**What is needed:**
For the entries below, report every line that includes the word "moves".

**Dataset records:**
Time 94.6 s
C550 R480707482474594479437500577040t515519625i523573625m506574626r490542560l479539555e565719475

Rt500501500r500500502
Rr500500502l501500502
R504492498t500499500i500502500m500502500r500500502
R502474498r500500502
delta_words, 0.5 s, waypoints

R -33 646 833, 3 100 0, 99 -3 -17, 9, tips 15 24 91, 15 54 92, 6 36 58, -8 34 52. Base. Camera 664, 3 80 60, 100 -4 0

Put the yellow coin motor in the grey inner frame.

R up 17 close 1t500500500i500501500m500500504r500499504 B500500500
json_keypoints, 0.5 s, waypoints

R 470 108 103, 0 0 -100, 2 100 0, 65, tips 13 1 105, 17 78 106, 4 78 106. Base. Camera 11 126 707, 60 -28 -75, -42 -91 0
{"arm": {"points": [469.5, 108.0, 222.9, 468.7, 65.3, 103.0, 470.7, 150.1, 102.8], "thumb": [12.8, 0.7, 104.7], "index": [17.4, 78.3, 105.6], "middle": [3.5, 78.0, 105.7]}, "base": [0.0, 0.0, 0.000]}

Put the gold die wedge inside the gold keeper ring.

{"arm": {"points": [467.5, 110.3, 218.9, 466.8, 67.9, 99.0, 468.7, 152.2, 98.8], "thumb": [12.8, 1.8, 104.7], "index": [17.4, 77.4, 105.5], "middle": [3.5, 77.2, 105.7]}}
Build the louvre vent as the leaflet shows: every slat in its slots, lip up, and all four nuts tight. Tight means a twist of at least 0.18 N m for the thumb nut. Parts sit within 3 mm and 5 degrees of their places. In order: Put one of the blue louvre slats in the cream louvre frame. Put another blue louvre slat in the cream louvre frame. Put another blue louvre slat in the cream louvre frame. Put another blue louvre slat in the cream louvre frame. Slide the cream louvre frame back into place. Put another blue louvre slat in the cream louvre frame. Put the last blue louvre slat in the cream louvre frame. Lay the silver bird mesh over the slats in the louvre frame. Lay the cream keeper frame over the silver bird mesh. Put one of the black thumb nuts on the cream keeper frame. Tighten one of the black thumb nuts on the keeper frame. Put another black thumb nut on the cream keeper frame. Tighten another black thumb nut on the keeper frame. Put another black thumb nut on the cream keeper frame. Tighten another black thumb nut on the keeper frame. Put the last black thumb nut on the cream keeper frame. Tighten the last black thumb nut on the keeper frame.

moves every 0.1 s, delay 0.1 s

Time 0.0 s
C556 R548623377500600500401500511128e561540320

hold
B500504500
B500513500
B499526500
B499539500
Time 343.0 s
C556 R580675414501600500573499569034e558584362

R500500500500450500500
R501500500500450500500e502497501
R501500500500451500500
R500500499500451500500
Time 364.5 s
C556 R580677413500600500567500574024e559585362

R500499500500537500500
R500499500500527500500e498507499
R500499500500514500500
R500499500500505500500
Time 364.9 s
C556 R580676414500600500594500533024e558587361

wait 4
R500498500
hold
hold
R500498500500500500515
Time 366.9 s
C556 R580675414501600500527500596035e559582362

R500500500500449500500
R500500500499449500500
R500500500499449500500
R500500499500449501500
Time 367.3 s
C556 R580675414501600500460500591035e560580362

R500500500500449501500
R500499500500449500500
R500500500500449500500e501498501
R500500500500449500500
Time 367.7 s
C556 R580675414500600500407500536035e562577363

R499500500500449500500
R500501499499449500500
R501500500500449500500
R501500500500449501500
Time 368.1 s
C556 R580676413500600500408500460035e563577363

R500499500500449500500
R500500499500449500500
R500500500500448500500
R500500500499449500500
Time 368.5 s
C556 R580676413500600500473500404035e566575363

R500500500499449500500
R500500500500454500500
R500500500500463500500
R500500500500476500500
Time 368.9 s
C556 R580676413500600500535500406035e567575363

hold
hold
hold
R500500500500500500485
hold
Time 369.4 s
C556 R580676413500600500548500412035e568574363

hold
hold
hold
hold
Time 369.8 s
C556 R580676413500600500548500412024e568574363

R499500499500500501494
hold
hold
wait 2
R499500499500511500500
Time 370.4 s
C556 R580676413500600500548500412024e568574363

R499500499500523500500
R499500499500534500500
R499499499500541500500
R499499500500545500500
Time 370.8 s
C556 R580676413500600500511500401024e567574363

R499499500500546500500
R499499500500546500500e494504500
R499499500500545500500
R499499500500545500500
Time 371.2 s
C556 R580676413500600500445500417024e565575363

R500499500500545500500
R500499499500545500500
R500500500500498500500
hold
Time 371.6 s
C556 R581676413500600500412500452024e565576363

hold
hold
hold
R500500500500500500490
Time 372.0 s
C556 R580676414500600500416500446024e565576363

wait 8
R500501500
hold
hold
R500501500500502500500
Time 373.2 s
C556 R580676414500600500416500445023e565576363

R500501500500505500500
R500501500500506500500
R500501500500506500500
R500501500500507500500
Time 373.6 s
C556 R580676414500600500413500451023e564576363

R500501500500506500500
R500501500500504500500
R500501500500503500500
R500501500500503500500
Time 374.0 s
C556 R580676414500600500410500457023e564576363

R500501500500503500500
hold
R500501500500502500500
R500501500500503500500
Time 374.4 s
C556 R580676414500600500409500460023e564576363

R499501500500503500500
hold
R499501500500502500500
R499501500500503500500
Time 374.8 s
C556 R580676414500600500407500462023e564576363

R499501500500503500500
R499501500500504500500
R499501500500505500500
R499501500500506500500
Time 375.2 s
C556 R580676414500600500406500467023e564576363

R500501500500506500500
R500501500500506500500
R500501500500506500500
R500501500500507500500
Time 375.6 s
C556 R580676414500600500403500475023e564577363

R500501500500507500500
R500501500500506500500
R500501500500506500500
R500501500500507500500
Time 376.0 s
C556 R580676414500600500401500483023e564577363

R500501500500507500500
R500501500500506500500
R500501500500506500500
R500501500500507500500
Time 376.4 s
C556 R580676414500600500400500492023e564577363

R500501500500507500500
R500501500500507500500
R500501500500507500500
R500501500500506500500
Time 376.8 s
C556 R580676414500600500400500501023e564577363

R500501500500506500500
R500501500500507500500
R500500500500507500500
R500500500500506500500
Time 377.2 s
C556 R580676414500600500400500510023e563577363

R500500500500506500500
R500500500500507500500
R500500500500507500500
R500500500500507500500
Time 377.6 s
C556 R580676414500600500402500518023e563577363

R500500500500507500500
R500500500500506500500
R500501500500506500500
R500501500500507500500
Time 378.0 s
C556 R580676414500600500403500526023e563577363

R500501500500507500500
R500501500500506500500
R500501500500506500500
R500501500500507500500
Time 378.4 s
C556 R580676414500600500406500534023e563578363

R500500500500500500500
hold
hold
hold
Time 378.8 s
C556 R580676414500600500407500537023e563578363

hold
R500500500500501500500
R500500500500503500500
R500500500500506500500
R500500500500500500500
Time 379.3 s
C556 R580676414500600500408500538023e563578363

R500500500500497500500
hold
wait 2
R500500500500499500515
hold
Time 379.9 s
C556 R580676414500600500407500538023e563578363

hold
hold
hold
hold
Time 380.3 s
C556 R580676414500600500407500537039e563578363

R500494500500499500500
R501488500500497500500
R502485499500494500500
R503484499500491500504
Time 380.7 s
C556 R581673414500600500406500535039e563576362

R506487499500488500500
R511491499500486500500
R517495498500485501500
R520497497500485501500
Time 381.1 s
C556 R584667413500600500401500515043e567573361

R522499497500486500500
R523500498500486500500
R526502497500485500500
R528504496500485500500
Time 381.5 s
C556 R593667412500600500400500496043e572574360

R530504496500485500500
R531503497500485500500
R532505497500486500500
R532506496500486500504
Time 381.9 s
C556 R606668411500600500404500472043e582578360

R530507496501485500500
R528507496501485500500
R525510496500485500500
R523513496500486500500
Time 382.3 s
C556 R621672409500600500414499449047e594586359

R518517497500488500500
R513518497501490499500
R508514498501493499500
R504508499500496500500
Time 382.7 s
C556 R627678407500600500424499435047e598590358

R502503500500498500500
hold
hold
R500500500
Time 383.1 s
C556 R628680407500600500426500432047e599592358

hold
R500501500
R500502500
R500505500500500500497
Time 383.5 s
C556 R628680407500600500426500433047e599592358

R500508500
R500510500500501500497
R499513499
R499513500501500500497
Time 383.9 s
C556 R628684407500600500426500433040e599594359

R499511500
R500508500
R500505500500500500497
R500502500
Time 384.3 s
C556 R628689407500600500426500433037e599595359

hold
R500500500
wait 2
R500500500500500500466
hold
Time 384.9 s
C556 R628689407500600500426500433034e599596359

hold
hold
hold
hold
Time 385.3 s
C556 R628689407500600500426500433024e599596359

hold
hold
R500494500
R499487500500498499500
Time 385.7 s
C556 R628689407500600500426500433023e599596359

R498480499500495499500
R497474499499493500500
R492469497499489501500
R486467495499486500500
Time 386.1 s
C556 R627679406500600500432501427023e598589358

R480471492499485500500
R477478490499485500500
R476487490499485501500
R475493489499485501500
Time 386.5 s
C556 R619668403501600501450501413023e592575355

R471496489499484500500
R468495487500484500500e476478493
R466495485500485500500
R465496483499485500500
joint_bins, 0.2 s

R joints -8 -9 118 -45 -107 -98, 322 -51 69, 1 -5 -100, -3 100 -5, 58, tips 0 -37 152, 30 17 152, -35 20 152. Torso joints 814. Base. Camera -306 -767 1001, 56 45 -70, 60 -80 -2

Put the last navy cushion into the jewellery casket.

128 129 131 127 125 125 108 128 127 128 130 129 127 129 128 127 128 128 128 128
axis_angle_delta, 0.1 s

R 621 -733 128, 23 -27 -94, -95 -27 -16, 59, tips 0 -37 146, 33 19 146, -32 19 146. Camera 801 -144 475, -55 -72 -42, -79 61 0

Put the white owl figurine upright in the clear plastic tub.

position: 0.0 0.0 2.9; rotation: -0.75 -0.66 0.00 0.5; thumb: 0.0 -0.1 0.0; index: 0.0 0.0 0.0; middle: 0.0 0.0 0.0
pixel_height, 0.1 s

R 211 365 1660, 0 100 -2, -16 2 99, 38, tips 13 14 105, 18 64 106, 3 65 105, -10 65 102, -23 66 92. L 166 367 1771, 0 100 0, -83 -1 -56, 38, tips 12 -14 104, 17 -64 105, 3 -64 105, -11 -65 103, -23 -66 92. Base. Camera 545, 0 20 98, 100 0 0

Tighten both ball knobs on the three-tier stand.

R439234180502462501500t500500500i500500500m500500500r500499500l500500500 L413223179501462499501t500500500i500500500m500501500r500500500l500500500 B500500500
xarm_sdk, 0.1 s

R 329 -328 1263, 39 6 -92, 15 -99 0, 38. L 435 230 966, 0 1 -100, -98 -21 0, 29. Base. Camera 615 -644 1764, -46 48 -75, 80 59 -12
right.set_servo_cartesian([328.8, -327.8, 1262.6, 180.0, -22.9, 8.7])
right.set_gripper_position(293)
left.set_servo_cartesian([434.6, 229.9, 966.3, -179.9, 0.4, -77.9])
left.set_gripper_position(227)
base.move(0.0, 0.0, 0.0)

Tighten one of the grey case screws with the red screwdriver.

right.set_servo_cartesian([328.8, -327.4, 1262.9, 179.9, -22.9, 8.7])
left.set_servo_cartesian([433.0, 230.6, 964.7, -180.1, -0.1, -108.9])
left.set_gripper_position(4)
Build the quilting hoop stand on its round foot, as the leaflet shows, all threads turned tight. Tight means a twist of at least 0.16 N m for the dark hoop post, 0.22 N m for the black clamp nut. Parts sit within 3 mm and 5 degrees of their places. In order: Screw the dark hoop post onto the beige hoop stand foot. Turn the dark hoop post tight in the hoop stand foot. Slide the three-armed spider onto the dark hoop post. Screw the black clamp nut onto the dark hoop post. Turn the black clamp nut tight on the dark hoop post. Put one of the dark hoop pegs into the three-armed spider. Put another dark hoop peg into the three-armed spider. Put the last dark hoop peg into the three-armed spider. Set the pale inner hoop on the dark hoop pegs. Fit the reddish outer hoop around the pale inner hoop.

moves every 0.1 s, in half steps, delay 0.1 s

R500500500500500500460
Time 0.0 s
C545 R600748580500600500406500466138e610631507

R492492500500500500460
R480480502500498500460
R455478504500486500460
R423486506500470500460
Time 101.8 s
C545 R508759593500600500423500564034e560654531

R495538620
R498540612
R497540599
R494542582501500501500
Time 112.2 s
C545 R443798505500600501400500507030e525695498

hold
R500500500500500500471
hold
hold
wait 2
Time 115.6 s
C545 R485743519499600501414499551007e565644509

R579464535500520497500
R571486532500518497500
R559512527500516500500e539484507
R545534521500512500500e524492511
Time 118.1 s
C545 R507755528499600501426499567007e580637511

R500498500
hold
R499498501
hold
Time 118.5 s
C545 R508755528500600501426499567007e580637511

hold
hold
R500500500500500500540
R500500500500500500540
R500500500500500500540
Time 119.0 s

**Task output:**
moves every 0.1 s, delay 0.1 s
moves every 0.1 s, in half steps, delay 0.1 s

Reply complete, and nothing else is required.